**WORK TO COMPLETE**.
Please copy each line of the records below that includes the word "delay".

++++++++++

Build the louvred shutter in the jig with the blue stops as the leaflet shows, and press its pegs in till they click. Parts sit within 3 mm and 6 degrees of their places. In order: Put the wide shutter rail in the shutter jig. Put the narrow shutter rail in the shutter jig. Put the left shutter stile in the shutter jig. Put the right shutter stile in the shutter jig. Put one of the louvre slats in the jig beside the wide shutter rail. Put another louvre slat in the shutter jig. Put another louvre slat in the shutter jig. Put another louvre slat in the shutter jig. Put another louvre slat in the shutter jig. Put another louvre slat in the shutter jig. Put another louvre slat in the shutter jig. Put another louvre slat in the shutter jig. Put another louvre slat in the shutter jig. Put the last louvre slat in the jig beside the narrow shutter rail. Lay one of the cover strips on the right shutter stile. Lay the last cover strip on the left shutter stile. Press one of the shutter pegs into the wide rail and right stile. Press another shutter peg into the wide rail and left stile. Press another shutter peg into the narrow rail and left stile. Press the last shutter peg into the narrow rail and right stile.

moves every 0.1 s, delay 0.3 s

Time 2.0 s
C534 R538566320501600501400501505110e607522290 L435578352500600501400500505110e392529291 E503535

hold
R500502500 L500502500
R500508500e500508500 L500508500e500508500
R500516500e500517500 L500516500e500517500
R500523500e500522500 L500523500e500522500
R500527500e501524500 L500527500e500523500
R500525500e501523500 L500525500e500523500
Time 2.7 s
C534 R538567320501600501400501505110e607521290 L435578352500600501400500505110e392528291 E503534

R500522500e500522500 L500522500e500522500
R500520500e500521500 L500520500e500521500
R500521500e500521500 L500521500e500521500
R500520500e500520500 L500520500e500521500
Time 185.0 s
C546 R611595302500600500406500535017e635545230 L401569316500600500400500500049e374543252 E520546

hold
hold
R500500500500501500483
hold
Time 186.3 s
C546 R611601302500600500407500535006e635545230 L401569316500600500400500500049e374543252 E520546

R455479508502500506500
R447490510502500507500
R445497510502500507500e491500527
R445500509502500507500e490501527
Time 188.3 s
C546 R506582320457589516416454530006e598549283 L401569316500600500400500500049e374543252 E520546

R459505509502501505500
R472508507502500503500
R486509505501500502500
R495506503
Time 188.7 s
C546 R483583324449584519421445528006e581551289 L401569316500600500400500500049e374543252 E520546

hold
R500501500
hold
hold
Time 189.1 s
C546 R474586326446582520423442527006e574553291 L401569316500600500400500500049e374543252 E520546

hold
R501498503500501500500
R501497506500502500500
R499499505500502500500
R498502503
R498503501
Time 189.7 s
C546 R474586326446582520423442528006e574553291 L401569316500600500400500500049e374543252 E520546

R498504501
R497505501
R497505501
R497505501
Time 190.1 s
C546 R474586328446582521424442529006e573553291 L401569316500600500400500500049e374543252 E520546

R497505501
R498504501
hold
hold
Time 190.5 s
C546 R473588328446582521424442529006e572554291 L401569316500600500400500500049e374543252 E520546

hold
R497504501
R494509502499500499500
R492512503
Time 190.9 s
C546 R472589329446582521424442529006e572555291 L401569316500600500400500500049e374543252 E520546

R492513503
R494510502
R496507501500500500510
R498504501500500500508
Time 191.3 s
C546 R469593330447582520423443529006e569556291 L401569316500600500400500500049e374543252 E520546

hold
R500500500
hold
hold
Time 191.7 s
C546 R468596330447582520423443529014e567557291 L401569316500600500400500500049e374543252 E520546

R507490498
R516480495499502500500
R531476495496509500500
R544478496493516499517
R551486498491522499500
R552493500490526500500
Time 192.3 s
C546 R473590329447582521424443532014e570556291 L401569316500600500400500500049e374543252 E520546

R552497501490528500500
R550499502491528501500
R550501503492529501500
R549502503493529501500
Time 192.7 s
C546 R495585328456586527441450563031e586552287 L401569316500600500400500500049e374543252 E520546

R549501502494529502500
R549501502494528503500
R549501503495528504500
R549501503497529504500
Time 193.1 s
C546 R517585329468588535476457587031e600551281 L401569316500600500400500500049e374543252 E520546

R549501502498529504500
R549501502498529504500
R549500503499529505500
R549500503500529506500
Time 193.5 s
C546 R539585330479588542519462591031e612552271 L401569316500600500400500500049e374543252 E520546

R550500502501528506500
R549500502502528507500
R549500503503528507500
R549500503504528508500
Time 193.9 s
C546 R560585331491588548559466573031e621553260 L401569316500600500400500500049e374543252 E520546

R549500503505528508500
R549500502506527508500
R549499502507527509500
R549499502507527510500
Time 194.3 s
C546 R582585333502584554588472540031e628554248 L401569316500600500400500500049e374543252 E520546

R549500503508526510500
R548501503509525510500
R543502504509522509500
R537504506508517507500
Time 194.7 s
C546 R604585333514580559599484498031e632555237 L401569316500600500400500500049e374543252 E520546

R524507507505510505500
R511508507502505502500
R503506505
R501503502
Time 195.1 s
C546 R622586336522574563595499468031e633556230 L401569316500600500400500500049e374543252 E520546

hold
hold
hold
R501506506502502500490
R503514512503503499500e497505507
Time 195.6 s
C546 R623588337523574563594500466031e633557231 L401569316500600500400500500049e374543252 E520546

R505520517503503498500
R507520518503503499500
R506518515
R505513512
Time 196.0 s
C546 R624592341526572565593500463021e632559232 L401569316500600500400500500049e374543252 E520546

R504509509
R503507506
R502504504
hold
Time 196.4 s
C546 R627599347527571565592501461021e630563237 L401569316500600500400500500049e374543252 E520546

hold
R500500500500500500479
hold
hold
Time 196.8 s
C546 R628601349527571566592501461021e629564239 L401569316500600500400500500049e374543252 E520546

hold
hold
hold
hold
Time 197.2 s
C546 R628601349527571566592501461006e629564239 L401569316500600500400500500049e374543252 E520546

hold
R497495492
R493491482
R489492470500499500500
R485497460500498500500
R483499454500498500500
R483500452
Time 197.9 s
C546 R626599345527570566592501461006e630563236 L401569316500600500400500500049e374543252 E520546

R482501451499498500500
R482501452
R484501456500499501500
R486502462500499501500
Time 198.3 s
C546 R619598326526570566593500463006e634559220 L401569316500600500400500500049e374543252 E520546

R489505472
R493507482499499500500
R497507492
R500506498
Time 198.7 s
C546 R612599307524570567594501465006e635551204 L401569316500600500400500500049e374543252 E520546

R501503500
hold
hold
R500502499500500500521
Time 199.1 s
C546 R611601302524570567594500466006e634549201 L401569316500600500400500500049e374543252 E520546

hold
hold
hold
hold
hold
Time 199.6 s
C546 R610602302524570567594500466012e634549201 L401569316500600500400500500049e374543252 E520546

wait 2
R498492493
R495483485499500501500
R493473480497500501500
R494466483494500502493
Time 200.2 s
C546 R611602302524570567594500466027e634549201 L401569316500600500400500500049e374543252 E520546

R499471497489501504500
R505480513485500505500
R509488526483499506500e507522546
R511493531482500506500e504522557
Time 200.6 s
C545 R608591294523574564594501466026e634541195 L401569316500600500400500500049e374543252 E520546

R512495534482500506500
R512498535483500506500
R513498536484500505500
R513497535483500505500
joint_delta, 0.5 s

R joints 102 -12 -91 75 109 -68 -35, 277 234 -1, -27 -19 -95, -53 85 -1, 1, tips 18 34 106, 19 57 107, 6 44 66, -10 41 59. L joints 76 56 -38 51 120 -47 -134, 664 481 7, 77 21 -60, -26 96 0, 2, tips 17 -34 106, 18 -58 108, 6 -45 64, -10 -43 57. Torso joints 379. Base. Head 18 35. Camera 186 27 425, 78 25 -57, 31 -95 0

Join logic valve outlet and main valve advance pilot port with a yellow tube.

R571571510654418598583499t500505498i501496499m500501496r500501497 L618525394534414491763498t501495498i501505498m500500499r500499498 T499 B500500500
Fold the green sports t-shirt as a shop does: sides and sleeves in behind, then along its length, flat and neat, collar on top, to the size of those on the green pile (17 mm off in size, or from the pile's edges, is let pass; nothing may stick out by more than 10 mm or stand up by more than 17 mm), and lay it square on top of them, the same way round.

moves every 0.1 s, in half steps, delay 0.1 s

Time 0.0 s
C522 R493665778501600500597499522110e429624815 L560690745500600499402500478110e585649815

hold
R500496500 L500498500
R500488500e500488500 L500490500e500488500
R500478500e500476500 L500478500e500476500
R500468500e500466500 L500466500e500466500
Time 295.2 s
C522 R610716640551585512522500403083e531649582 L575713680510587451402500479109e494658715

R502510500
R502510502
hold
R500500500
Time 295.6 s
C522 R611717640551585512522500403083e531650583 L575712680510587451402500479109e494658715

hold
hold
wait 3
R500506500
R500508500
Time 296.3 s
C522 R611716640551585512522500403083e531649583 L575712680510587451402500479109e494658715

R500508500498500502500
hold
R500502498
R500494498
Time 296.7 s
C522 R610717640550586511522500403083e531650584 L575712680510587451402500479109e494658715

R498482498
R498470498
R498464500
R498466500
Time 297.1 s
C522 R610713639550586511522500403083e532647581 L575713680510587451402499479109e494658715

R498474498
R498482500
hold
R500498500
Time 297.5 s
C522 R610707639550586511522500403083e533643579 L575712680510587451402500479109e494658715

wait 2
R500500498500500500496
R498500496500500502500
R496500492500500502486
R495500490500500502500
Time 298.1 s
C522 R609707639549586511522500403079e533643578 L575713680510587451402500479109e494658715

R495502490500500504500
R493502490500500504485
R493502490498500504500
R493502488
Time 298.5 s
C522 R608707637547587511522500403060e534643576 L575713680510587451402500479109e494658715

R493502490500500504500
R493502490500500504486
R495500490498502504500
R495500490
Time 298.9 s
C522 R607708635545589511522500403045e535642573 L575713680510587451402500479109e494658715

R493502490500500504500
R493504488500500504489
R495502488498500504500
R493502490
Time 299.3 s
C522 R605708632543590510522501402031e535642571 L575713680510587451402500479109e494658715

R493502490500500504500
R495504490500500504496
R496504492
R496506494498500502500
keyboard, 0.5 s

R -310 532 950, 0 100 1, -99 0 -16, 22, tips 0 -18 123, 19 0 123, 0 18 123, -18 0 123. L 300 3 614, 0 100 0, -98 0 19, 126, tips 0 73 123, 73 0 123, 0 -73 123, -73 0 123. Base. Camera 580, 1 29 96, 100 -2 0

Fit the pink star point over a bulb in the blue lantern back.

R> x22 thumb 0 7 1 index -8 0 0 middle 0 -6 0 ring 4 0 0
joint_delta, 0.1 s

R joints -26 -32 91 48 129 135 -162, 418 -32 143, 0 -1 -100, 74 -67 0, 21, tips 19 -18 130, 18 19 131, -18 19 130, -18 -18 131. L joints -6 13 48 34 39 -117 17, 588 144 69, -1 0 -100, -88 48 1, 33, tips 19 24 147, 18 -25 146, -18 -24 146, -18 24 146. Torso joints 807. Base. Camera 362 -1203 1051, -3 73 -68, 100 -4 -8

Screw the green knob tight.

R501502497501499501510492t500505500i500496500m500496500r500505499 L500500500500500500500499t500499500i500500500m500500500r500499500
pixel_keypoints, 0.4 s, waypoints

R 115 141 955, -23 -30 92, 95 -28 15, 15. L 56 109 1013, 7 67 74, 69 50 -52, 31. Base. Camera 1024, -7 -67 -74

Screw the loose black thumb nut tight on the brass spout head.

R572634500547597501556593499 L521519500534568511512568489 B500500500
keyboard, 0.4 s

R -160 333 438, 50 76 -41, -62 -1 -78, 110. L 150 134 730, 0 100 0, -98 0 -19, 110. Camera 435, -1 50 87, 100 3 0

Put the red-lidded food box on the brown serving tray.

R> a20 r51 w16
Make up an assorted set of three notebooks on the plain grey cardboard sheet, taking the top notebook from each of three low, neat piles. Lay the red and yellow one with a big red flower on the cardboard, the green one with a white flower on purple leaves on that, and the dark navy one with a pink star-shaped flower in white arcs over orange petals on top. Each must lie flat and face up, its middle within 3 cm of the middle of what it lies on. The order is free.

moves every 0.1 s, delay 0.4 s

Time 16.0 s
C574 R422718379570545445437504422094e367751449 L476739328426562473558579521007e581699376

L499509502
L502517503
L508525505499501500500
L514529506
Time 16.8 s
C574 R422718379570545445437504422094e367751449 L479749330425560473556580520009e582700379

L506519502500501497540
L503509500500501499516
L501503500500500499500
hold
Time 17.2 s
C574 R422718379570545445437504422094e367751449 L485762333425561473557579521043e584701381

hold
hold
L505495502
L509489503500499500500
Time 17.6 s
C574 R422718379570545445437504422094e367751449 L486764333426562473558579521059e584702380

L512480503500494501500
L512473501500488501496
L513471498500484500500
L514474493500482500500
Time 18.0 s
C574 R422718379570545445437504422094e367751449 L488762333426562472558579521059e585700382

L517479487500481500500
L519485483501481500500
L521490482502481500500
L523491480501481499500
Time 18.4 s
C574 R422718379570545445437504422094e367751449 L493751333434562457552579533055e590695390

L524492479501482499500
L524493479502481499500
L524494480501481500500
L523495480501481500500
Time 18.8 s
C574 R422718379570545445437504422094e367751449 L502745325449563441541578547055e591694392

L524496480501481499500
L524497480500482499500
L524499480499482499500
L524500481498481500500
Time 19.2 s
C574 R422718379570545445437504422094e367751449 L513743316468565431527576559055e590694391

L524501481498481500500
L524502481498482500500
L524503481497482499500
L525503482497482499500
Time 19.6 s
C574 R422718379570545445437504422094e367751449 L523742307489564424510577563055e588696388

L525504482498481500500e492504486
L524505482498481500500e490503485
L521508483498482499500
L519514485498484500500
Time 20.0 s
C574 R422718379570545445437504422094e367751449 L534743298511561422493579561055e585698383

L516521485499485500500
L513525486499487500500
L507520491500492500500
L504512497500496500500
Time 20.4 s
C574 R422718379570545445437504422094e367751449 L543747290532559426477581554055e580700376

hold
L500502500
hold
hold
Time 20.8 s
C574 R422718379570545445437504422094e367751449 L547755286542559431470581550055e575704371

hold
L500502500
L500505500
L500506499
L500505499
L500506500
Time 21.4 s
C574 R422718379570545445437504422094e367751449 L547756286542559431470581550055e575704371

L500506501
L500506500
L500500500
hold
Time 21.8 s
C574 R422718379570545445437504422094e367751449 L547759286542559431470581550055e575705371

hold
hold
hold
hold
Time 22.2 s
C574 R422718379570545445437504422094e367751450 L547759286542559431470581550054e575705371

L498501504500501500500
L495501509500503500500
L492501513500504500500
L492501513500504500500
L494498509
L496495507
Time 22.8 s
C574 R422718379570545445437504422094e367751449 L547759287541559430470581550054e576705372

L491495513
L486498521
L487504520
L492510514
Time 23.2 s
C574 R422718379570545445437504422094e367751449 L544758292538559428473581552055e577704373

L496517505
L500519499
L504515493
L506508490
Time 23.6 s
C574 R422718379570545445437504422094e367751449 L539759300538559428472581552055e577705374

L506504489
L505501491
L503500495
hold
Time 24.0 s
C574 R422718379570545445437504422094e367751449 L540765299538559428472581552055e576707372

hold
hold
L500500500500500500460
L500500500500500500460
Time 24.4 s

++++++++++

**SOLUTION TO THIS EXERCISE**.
moves every 0.1 s, delay 0.3 s
moves every 0.1 s, in half steps, delay 0.1 s
moves every 0.1 s, delay 0.4 s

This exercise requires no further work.